Bu ilkeler gözetildiğinde davacılar yararına hükmedilen 20.000,00 TL ile 15.000,00 TL manevi tazminat tutarları fazladır.
Mahkemece bu maddi ve hukuki olgular nazara alınmaksızın manevi tazminatların fazla takdir edilmesi ve kardeşler arasında ayrım yapılarak yazılı şekilde karar verilmesi usul ve yasaya aykırı olup bozma nedenidir.
O halde, temyiz eden taraf vekillerinin bu yönleri amaçlayan temyiz itirazları kabul edilmeli ve hüküm bozulmalıdır.
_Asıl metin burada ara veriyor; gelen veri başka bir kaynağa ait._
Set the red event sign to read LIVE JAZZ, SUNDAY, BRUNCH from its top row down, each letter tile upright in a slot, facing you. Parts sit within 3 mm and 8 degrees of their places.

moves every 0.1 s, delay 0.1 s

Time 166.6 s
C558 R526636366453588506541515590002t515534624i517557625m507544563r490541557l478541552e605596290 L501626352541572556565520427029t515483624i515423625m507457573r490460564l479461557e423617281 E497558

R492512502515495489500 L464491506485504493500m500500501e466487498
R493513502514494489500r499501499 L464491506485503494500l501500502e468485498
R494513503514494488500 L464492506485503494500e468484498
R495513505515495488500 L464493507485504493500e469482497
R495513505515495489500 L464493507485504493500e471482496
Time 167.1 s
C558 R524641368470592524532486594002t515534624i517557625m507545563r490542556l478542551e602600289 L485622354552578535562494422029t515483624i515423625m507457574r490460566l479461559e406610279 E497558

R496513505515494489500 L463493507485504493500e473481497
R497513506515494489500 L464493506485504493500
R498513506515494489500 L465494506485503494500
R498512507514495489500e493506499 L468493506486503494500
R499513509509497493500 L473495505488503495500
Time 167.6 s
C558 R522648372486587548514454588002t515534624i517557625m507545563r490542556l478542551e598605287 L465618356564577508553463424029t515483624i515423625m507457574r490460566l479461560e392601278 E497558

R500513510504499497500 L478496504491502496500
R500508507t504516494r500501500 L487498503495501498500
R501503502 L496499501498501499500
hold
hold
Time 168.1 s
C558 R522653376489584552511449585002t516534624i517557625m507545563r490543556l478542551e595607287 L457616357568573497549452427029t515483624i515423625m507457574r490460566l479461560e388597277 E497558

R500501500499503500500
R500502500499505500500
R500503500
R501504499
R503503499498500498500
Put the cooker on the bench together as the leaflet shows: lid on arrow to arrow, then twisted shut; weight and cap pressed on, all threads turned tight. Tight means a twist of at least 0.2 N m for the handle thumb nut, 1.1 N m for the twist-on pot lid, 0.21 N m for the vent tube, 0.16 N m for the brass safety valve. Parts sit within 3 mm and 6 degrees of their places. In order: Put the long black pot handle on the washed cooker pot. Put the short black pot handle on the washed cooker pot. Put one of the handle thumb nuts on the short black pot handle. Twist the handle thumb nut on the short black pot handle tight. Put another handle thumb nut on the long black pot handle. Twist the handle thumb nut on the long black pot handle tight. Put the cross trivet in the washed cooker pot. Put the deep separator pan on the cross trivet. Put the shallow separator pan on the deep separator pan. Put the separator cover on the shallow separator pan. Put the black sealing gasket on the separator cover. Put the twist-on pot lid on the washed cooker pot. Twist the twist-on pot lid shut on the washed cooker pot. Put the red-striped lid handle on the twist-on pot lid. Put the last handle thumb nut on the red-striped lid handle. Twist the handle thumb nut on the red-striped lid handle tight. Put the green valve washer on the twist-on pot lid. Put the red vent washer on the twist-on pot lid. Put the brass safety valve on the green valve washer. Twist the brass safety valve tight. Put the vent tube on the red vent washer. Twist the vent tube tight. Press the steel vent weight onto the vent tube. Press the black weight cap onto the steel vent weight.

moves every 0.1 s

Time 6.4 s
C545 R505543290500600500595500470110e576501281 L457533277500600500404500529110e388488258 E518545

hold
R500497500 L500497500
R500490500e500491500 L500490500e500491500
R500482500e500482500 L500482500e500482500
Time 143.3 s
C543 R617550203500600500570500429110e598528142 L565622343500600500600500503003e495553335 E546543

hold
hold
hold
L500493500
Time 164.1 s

SONUÇ: 1- ... Bölge Adliye Mahkemesi 8. Hukuk Dairesi"nin 13.02.2017 Tarih 2017/116 Esas 2017/232 Karar sayılı kararının yukarıda açıklanan nedenlerle KALDIRILMASINA,
2- Hükmün yukarıda açıklanan nedenlerle BOZULMASINA, dosyanın ilk derece Mahkemesine, kararın bir örneğinin de Bölge Adliye Mahkemesine gönderilmesine, temyiz harcının istek halinde temyiz eden davacılar ile davalılara iadesine, fazla alınan temyiz harcının istek halinde fer"i müdahile iadesine, 13.07.2017 gününde oybirliğiyle karar verildi.